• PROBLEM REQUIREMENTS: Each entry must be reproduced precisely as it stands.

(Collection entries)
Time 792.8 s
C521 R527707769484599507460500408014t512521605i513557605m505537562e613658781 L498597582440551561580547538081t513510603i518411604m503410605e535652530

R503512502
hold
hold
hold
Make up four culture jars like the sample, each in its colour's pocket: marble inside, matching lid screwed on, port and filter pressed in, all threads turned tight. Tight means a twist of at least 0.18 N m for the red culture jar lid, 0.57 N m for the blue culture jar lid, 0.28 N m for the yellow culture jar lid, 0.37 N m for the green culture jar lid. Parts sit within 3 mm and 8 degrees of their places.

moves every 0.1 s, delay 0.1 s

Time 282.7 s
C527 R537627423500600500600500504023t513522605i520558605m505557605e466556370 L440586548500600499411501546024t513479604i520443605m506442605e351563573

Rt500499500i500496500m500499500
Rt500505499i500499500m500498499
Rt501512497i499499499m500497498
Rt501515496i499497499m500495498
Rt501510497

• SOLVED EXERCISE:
Time 792.8 s
C521 R527707769484599507460500408014t512521605i513557605m505537562e613658781 L498597582440551561580547538081t513510603i518411604m503410605e535652530

R503512502
hold
hold
hold
Make up four culture jars like the sample, each in its colour's pocket: marble inside, matching lid screwed on, port and filter pressed in, all threads turned tight. Tight means a twist of at least 0.18 N m for the red culture jar lid, 0.57 N m for the blue culture jar lid, 0.28 N m for the yellow culture jar lid, 0.37 N m for the green culture jar lid. Parts sit within 3 mm and 8 degrees of their places.

moves every 0.1 s, delay 0.1 s

Time 282.7 s
C527 R537627423500600500600500504023t513522605i520558605m505557605e466556370 L440586548500600499411501546024t513479604i520443605m506442605e351563573

Rt500499500i500496500m500499500
Rt500505499i500499500m500498499
Rt501512497i499499499m500497498
Rt501515496i499497499m500495498
Rt501510497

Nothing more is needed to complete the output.